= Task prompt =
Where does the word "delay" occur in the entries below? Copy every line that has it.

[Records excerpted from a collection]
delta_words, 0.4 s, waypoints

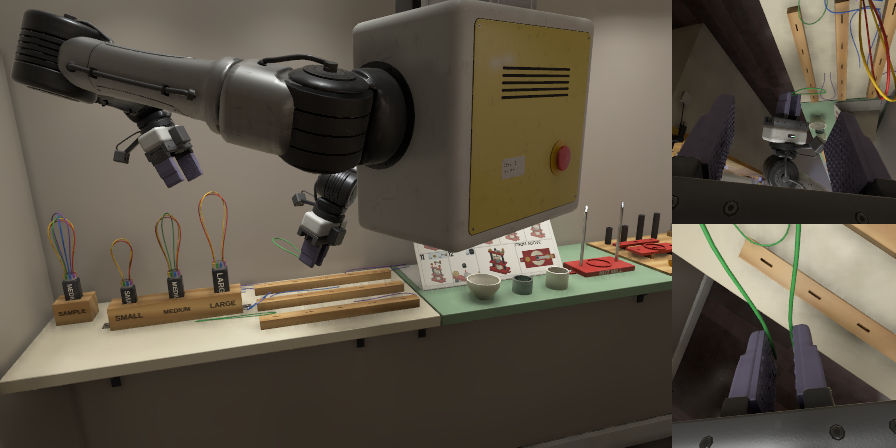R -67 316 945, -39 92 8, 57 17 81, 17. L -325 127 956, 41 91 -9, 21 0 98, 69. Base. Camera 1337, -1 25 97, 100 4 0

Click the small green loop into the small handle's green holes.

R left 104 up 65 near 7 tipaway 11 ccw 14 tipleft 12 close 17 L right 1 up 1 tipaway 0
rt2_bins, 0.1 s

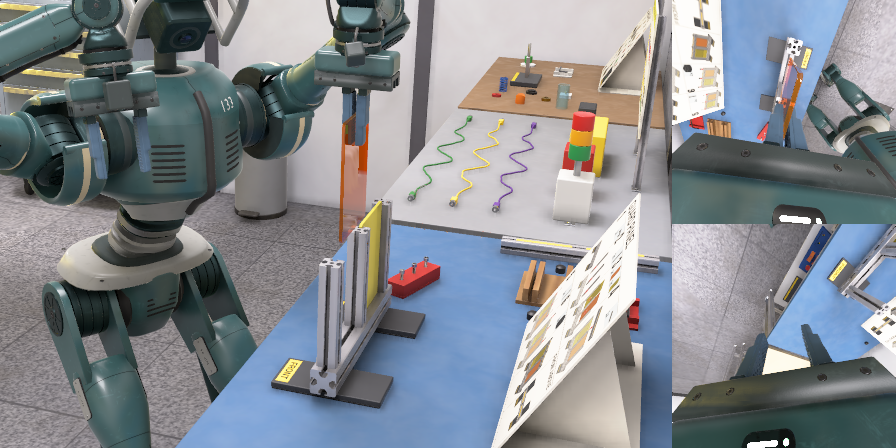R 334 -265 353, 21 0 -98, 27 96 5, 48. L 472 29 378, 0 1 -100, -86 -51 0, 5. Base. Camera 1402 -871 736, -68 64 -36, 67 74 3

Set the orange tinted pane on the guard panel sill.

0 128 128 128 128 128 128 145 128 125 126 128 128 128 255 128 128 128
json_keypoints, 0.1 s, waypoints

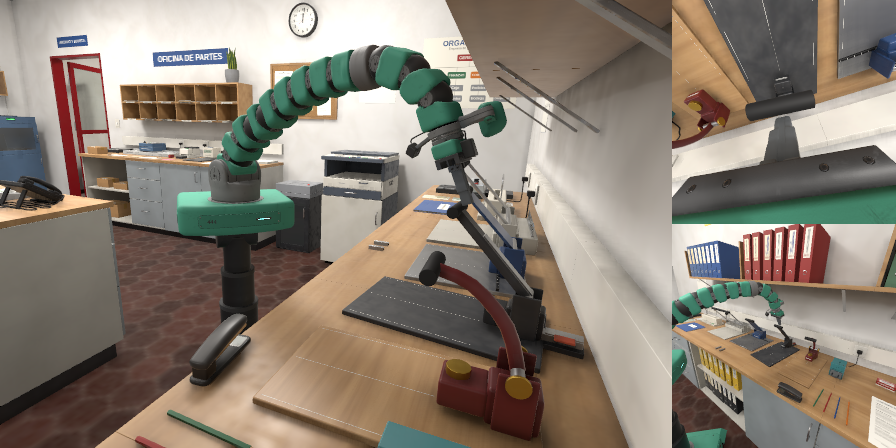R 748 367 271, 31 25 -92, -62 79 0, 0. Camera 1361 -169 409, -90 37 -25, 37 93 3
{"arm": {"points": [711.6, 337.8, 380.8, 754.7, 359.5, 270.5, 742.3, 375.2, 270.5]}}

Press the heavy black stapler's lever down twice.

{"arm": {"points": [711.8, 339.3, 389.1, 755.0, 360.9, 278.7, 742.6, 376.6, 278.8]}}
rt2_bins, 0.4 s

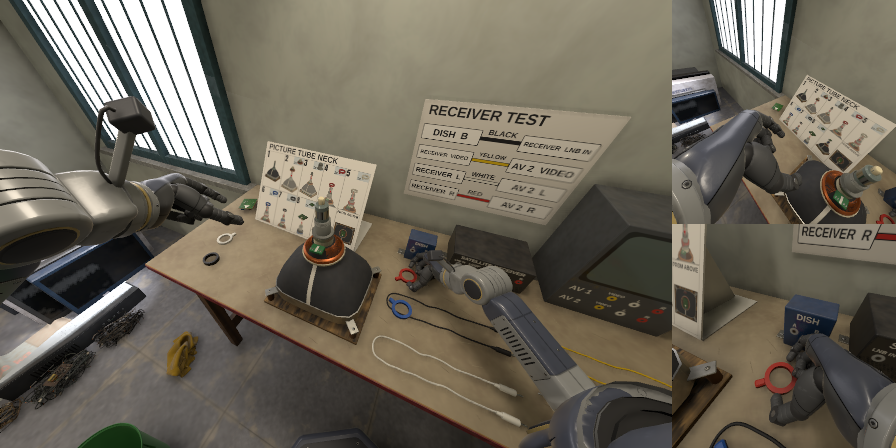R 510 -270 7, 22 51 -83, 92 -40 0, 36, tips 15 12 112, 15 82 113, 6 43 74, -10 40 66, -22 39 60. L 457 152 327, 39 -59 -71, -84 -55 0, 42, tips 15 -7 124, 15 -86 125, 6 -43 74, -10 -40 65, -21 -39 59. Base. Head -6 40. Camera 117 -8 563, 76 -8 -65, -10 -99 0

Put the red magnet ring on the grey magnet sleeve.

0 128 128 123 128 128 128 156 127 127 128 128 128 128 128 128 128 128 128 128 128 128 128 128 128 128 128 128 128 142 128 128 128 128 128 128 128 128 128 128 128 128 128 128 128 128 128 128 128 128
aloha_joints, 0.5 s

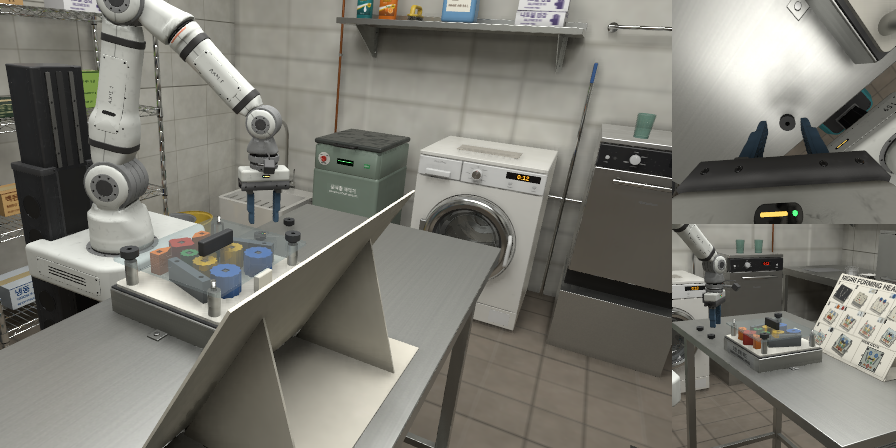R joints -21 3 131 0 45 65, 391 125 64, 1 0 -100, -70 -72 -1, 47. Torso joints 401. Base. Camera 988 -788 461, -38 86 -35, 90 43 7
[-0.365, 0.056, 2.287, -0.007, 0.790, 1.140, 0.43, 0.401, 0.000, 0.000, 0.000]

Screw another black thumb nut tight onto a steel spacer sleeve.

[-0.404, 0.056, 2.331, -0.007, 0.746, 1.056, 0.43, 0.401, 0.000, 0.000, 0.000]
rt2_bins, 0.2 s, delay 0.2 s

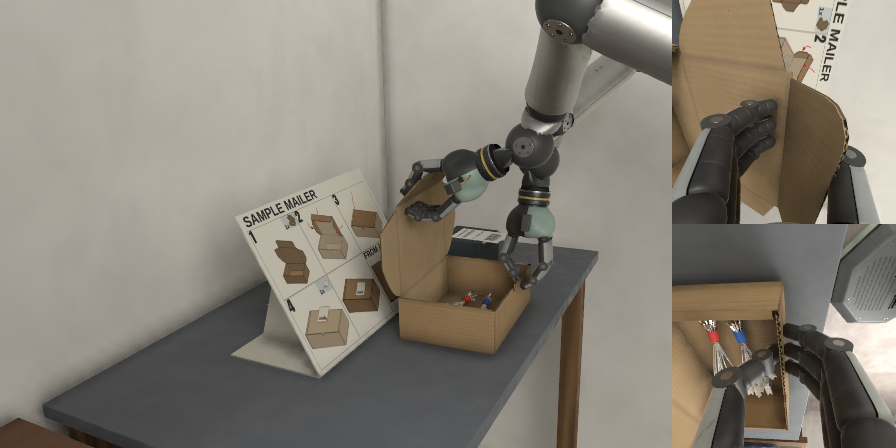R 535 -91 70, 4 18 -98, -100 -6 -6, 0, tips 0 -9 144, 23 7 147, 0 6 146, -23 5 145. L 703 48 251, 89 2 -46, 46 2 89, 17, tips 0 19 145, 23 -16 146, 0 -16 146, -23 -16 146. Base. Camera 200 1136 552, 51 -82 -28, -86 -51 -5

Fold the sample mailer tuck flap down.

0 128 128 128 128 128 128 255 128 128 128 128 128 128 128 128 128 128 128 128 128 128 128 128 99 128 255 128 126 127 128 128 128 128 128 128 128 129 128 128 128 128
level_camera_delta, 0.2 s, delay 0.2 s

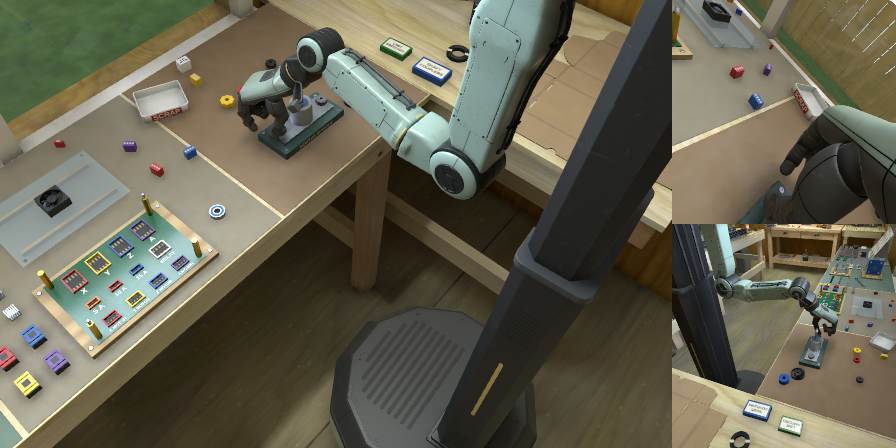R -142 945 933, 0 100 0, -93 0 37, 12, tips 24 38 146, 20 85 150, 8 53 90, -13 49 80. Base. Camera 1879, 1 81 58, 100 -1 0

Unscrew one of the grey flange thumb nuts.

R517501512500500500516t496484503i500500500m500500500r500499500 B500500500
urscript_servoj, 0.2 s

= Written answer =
rt2_bins, 0.2 s, delay 0.2 s
level_camera_delta, 0.2 s, delay 0.2 s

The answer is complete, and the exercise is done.